A study led by researchers at the Keck School of Medicine of the University of Southern California (USC) has found that one of seven genetic risk factors previously identified as increasing the probability of developing prostate cancer also increases the probability of developing colorectal cancer.
As in the previous prostate cancer study, which was also conducted by USC researchers and published in the April 2007 edition of Nature Genetics, the colorectal cancer risk factor is located in a region of the human genome devoid of known genes on chromosome 8. The study's complete findings will be published in the July 8 online edition of Nature Genetics.
"This is an important finding because, for the first time, a common genetic risk factor for multiple cancers has been identified," says lead author Christopher Haiman, assistant professor of preventive medicine at the Keck School of Medicine of USC.
Adding, "There appears to be something fundamental occurring in this region that influences not only colorectal and prostate cancer, but perhaps cancers in general." (Another recently published study, in which USC researchers also were involved, identified variants in this same chromosomal region as playing a predictive role relative to the risk of developing breast cancer.)
For the current colorectal cancer study, the USC team genotyped six of the seven variants previously identified as increasing the risk of prostate cancer development. The samples analyzed totaled 1,807 invasive colorectal cancer cases and 5,511 controls.
These samples were drawn from five populations (African Americans, Japanese Americans, Native Hawaiians, Latinos, and European Americans) included in the Multiethnic Cohort Study, an epidemiological study of more than 215,000 people from Los Angeles and Hawaii created in 1993 by Brian Henderson, dean, Keck School of Medicine of USC, and Laurence Kolonel of the University of Hawaii.
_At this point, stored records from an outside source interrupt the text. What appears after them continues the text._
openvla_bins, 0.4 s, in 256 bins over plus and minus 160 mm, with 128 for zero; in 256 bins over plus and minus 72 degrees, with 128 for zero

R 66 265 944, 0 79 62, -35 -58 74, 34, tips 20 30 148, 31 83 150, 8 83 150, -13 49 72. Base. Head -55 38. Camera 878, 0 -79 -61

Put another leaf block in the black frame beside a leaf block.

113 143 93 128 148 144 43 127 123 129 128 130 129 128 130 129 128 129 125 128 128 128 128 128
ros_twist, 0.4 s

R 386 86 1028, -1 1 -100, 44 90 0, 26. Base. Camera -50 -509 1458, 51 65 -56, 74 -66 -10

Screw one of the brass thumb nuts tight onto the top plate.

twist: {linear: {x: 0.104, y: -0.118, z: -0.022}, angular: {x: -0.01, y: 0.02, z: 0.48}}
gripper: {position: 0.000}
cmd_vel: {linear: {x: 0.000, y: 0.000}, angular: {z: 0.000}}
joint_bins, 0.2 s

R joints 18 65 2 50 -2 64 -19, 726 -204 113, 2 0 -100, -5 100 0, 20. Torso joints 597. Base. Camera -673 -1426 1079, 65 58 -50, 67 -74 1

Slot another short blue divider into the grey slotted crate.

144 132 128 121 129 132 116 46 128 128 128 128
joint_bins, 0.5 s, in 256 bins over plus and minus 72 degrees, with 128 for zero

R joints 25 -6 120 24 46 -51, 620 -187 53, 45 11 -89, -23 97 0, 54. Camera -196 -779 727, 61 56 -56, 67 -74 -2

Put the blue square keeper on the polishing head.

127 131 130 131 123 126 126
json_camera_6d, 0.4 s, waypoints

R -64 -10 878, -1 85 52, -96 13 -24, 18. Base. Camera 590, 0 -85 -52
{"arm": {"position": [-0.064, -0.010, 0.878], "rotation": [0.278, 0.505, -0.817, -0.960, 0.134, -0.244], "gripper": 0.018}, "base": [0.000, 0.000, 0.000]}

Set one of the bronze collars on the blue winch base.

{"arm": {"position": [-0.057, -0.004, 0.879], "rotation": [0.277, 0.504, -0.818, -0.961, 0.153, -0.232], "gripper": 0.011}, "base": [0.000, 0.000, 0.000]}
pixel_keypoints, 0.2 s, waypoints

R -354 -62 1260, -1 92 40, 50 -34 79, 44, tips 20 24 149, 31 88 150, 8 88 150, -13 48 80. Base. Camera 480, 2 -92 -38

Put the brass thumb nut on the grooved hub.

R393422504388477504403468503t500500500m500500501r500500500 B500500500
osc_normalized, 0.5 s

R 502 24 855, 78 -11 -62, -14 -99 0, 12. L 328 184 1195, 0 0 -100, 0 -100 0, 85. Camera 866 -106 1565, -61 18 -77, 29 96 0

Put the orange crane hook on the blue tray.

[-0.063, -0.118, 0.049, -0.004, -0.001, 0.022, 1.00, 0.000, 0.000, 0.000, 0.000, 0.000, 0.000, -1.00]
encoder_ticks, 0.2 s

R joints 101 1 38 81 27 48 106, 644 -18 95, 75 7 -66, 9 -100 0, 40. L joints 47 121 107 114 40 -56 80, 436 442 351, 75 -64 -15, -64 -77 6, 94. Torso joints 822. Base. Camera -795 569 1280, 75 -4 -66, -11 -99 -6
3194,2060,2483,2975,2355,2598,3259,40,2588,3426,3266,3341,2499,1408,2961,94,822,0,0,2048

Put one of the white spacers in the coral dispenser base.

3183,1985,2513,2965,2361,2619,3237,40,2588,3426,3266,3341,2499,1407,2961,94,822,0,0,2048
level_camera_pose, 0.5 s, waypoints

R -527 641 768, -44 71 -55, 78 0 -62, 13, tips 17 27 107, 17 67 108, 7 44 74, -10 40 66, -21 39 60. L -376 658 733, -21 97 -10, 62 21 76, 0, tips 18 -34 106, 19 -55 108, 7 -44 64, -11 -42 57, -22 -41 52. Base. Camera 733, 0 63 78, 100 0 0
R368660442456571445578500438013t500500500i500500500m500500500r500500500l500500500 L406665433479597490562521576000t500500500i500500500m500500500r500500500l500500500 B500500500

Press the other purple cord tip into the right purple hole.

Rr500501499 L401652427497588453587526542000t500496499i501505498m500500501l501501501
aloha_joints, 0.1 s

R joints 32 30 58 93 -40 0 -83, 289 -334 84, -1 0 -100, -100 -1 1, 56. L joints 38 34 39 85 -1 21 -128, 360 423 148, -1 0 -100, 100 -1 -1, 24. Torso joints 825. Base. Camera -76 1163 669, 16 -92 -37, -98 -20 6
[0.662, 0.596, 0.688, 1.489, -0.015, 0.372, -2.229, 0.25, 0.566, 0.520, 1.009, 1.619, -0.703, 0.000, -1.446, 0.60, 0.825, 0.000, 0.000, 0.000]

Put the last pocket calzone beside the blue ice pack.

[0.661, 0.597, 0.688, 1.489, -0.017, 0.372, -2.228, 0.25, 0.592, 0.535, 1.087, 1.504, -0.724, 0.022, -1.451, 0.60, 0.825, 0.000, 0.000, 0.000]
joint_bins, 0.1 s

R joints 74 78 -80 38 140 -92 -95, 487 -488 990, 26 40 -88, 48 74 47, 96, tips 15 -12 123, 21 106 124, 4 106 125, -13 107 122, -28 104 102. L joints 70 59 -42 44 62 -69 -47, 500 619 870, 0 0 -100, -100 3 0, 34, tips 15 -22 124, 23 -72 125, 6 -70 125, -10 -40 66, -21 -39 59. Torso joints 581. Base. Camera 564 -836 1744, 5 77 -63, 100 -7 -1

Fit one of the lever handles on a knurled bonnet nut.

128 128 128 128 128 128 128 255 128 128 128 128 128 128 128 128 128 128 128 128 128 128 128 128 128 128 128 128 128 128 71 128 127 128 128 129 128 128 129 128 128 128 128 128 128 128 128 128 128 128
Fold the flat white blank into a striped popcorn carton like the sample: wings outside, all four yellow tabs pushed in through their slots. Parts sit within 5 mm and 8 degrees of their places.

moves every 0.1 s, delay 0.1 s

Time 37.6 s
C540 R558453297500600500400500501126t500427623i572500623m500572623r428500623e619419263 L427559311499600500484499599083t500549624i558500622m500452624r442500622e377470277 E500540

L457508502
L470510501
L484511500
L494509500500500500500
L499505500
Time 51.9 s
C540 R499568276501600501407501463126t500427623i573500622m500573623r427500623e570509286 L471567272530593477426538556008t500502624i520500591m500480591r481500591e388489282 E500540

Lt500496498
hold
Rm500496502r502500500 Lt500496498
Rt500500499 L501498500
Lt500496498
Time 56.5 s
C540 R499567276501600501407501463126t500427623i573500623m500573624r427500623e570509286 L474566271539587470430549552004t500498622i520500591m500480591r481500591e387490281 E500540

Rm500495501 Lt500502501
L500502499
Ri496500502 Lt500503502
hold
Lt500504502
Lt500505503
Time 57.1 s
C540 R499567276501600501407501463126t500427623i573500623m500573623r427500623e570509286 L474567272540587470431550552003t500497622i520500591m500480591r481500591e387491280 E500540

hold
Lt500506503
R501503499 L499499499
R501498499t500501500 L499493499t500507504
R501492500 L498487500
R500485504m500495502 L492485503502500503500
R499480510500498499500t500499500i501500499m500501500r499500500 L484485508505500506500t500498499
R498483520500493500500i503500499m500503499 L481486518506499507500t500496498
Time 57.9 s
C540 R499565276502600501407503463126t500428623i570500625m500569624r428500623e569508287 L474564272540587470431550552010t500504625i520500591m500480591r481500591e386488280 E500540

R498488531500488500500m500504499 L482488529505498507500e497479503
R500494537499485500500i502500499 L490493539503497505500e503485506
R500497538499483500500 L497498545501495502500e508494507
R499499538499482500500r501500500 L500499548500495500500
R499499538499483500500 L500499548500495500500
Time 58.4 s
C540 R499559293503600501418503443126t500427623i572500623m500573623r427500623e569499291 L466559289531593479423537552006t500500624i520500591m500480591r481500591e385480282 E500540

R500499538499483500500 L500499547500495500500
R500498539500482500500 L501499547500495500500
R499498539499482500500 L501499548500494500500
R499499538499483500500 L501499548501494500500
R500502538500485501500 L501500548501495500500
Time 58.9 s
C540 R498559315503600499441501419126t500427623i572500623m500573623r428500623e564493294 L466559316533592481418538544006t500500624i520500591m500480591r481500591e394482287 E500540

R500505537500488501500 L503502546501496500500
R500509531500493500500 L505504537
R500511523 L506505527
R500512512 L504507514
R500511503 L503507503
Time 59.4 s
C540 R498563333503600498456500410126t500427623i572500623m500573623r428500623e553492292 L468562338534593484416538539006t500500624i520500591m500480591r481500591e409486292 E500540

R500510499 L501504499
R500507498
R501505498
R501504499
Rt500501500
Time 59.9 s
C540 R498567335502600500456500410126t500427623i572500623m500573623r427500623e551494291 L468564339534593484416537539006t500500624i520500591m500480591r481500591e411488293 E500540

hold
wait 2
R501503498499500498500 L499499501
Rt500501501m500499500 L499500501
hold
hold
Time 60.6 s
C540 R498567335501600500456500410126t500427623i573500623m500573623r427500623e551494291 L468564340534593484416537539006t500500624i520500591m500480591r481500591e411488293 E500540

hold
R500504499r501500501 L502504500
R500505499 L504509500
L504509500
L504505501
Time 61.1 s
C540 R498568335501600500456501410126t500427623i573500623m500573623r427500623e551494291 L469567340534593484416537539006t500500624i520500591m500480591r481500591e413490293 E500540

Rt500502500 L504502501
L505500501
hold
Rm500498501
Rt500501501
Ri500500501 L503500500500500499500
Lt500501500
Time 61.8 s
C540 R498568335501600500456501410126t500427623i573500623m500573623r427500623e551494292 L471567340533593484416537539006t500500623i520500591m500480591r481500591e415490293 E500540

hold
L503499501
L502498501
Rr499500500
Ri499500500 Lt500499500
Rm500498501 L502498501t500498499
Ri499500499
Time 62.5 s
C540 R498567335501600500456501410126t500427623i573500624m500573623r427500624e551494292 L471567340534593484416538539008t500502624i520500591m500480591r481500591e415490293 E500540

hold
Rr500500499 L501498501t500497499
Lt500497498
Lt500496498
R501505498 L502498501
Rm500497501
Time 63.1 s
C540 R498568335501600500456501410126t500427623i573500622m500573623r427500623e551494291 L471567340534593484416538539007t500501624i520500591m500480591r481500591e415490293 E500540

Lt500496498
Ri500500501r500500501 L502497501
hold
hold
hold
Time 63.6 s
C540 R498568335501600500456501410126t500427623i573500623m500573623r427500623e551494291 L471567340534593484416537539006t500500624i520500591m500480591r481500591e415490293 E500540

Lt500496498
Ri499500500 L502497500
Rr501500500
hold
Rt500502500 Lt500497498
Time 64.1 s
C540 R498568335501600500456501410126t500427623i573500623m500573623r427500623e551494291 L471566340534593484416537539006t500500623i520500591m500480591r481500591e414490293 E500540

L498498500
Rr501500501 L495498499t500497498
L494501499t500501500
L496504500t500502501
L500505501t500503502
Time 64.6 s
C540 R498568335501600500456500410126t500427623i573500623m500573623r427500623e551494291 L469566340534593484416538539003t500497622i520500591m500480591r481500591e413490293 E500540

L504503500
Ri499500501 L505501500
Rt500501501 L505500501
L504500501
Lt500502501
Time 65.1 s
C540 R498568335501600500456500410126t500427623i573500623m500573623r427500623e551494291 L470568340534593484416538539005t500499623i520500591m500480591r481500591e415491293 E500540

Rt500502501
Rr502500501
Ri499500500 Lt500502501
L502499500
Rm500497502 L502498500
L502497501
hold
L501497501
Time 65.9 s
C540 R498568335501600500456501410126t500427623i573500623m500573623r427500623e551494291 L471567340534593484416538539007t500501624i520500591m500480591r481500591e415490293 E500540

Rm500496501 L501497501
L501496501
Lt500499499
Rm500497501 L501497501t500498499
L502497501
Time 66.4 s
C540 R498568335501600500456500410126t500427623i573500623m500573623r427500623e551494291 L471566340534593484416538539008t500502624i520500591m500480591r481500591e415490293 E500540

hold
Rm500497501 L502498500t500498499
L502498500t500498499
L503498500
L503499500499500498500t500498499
According to Henderson, co-author of the colorectal cancer study, "Having previously identified several genetic risk factors related to prostate cancer, and now having identified one of these same variants as predictive of colorectal cancer risk, brings us closer to our long-term goal of developing a model that more precisely pinpoints who is at greater risk for developing colorectal, prostate, and other cancers.
" However, Henderson notes, "We still need to identify the biological mechanism through which these variants are influencing the development of various cancers."